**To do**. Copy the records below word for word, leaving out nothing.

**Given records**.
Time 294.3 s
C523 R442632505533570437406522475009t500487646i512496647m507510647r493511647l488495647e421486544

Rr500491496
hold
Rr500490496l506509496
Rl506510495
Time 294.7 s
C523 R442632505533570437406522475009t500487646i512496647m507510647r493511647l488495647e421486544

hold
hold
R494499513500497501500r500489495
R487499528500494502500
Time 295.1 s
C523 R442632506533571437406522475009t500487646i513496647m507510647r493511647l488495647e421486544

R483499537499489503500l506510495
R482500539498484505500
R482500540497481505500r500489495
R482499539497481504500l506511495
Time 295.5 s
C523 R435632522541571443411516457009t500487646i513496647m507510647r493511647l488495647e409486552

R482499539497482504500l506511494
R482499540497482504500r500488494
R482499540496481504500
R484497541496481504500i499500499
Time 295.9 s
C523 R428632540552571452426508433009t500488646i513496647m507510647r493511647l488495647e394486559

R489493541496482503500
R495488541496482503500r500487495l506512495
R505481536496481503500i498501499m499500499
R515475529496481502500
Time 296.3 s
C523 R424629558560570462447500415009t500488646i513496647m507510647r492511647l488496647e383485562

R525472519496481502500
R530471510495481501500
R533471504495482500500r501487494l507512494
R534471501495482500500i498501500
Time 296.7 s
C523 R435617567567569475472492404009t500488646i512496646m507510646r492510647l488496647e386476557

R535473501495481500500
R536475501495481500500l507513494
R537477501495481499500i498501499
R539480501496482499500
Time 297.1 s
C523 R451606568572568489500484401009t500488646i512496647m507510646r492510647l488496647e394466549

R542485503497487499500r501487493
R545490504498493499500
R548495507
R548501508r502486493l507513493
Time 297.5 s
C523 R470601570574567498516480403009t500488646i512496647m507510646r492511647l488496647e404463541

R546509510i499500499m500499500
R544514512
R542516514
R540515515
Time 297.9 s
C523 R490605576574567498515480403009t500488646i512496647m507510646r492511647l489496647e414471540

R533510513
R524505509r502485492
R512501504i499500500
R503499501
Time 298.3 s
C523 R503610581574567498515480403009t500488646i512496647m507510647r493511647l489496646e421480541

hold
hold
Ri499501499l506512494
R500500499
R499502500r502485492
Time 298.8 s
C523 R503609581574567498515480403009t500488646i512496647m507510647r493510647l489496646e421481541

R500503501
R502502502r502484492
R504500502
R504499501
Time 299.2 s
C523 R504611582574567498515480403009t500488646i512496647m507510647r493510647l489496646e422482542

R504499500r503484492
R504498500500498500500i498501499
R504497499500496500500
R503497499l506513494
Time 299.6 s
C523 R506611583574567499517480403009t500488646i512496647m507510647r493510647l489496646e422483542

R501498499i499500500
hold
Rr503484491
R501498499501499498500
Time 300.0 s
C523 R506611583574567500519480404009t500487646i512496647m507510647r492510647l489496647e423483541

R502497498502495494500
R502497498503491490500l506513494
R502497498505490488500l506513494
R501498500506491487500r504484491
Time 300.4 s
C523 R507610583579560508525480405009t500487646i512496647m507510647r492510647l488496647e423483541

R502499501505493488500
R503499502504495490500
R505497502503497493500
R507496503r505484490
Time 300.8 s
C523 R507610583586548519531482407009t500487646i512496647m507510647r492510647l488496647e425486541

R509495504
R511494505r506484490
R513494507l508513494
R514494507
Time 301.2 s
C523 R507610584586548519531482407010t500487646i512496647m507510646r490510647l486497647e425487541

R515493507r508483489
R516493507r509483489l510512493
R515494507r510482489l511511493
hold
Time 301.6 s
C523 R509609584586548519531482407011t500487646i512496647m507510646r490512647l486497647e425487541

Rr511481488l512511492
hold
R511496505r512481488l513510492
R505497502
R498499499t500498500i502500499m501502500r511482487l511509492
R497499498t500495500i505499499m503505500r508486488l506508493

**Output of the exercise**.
Time 294.3 s
C523 R442632505533570437406522475009t500487646i512496647m507510647r493511647l488495647e421486544

Rr500491496
hold
Rr500490496l506509496
Rl506510495
Time 294.7 s
C523 R442632505533570437406522475009t500487646i512496647m507510647r493511647l488495647e421486544

hold
hold
R494499513500497501500r500489495
R487499528500494502500
Time 295.1 s
C523 R442632506533571437406522475009t500487646i513496647m507510647r493511647l488495647e421486544

R483499537499489503500l506510495
R482500539498484505500
R482500540497481505500r500489495
R482499539497481504500l506511495
Time 295.5 s
C523 R435632522541571443411516457009t500487646i513496647m507510647r493511647l488495647e409486552

R482499539497482504500l506511494
R482499540497482504500r500488494
R482499540496481504500
R484497541496481504500i499500499
Time 295.9 s
C523 R428632540552571452426508433009t500488646i513496647m507510647r493511647l488495647e394486559

R489493541496482503500
R495488541496482503500r500487495l506512495
R505481536496481503500i498501499m499500499
R515475529496481502500
Time 296.3 s
C523 R424629558560570462447500415009t500488646i513496647m507510647r492511647l488496647e383485562

R525472519496481502500
R530471510495481501500
R533471504495482500500r501487494l507512494
R534471501495482500500i498501500
Time 296.7 s
C523 R435617567567569475472492404009t500488646i512496646m507510646r492510647l488496647e386476557

R535473501495481500500
R536475501495481500500l507513494
R537477501495481499500i498501499
R539480501496482499500
Time 297.1 s
C523 R451606568572568489500484401009t500488646i512496647m507510646r492510647l488496647e394466549

R542485503497487499500r501487493
R545490504498493499500
R548495507
R548501508r502486493l507513493
Time 297.5 s
C523 R470601570574567498516480403009t500488646i512496647m507510646r492511647l488496647e404463541

R546509510i499500499m500499500
R544514512
R542516514
R540515515
Time 297.9 s
C523 R490605576574567498515480403009t500488646i512496647m507510646r492511647l489496647e414471540

R533510513
R524505509r502485492
R512501504i499500500
R503499501
Time 298.3 s
C523 R503610581574567498515480403009t500488646i512496647m507510647r493511647l489496646e421480541

hold
hold
Ri499501499l506512494
R500500499
R499502500r502485492
Time 298.8 s
C523 R503609581574567498515480403009t500488646i512496647m507510647r493510647l489496646e421481541

R500503501
R502502502r502484492
R504500502
R504499501
Time 299.2 s
C523 R504611582574567498515480403009t500488646i512496647m507510647r493510647l489496646e422482542

R504499500r503484492
R504498500500498500500i498501499
R504497499500496500500
R503497499l506513494
Time 299.6 s
C523 R506611583574567499517480403009t500488646i512496647m507510647r493510647l489496646e422483542

R501498499i499500500
hold
Rr503484491
R501498499501499498500
Time 300.0 s
C523 R506611583574567500519480404009t500487646i512496647m507510647r492510647l489496647e423483541

R502497498502495494500
R502497498503491490500l506513494
R502497498505490488500l506513494
R501498500506491487500r504484491
Time 300.4 s
C523 R507610583579560508525480405009t500487646i512496647m507510647r492510647l488496647e423483541

R502499501505493488500
R503499502504495490500
R505497502503497493500
R507496503r505484490
Time 300.8 s
C523 R507610583586548519531482407009t500487646i512496647m507510647r492510647l488496647e425486541

R509495504
R511494505r506484490
R513494507l508513494
R514494507
Time 301.2 s
C523 R507610584586548519531482407010t500487646i512496647m507510646r490510647l486497647e425487541

R515493507r508483489
R516493507r509483489l510512493
R515494507r510482489l511511493
hold
Time 301.6 s
C523 R509609584586548519531482407011t500487646i512496647m507510646r490512647l486497647e425487541

Rr511481488l512511492
hold
R511496505r512481488l513510492
R505497502
R498499499t500498500i502500499m501502500r511482487l511509492
R497499498t500495500i505499499m503505500r508486488l506508493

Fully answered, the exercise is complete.